Paul Krugman and Megan McArdle both point to this chart today:

What you’re looking at here is the plight of the long term unemployed in the wake of the Great Recession. If you look at the economy before the recession (the blue line), it works pretty much as you think it would: as the number of job openings goes up, the long term unemployment rate goes down. But then the crisis happened, and now we’re in a Bizarro world where the long term unemployment rate goes up even as the number of job openings increases.

It’s worth looking at this chart in the context of one which might be more familiar:

What you’re looking at here is initial claims for unemployment (the blue line) and the unemployment rate (the red line); both are rebased to 100 at the end of 2007. You can see that initial claims have historically been a very good leading indicator when it comes to the unemployment rate.

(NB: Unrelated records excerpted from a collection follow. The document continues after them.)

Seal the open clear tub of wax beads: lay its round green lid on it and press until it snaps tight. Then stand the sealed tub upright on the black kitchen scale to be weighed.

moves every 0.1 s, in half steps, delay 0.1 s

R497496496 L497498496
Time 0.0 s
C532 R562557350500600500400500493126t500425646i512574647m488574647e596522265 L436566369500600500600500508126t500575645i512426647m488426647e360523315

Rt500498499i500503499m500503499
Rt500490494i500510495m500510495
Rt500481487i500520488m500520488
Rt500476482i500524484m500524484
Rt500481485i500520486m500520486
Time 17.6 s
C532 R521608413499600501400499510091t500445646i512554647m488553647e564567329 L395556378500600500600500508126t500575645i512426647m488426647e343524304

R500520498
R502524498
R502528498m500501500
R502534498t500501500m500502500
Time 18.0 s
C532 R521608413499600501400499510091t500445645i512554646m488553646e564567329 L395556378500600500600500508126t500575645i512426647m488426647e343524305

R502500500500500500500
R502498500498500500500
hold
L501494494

And that’s perfectly intuitive: if the number of people newly claiming unemployment each week is going down, you’d expect the overall unemployment rate to follow.

But there’s something worrying about this chart: although the unemployment rate is indeed coming down, it’s not coming down as fast as you’d expect it to, given the sharp drop in initial unemployment claims. In other words, people aren’t becoming newly unemployed, but the unemployment rate is still staying stubbornly high. Which is another way of saying that this time around, the long-term unemployed are finding it particularly difficult to get back to work.

I decided to put together the exact same chart, only instead of using the overall unemployment rate, I’d look at just the long-term unemployment rate — the proportion of people who have been unemployed for more than 27 weeks. This is what I found:

The blue line, in this chart, is exactly the same as the blue line in the chart above it. But the red line is long term unemployment — which is at massively unprecedented levels.

This chart tells me two things. Firstly, it is indeed the long-term unemployed who are the reason why the unemployment rate overall isn’t coming down as fast as it should be. And more importantly, there’s a quiet humanitarian disaster happening right under our noses. Here’s McArdle:

Short of death or a debilitating terminal disease, long-term unemployment is about the worst thing that can happen to you in the modern world.  It’s economically awful, socially terrible, and a horrifying blow to your self-esteem and happiness.  It cuts you off from the mass of your peers and puts stress on your family, making it likely that further awful things, like divorce or suicide, will be in your near future.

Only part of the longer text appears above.